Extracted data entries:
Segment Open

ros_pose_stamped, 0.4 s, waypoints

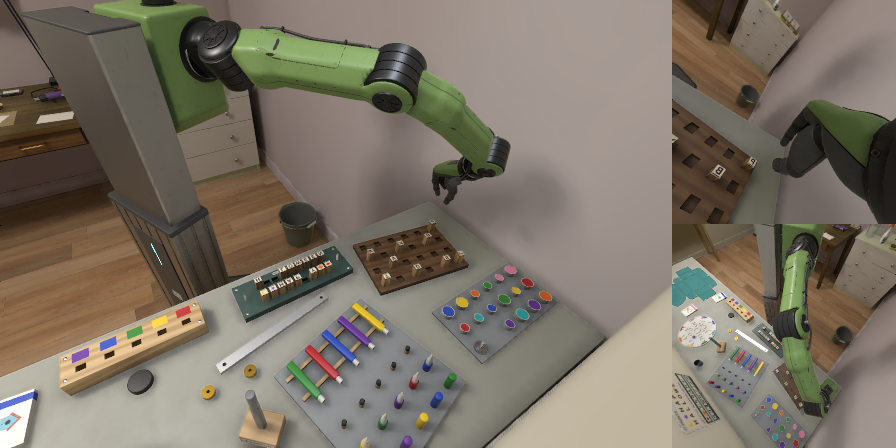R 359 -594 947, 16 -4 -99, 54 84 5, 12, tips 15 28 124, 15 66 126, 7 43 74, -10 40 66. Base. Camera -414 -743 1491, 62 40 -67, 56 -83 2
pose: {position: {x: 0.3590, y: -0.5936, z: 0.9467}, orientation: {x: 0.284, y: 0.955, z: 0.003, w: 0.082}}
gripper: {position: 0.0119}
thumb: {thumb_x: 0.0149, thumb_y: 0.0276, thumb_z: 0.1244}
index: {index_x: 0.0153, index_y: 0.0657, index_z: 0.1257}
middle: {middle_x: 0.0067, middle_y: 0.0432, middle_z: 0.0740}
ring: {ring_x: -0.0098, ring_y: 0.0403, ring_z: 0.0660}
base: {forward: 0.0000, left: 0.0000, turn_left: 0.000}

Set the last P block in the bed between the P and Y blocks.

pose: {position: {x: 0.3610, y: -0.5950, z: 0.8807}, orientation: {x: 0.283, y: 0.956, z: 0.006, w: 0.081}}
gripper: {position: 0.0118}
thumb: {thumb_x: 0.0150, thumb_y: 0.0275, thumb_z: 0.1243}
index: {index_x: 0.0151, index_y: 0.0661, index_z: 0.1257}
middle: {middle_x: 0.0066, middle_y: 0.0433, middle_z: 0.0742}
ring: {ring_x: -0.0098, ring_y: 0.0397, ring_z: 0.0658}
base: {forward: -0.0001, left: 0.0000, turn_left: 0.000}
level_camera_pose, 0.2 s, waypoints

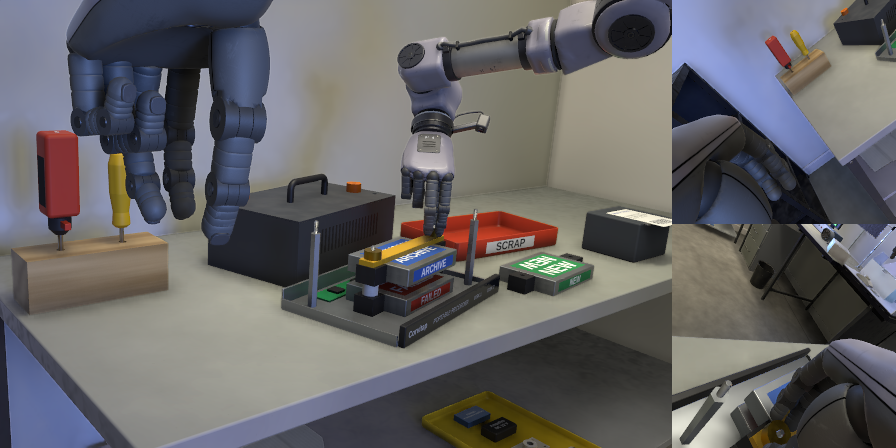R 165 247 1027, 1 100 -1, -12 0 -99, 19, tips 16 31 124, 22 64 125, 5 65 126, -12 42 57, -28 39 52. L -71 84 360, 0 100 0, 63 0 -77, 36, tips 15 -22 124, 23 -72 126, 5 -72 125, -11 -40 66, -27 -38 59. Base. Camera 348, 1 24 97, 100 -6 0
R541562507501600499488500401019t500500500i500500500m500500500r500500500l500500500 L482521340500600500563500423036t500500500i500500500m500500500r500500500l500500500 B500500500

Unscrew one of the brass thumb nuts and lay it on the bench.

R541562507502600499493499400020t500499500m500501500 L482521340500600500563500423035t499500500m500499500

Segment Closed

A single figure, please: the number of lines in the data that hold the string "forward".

2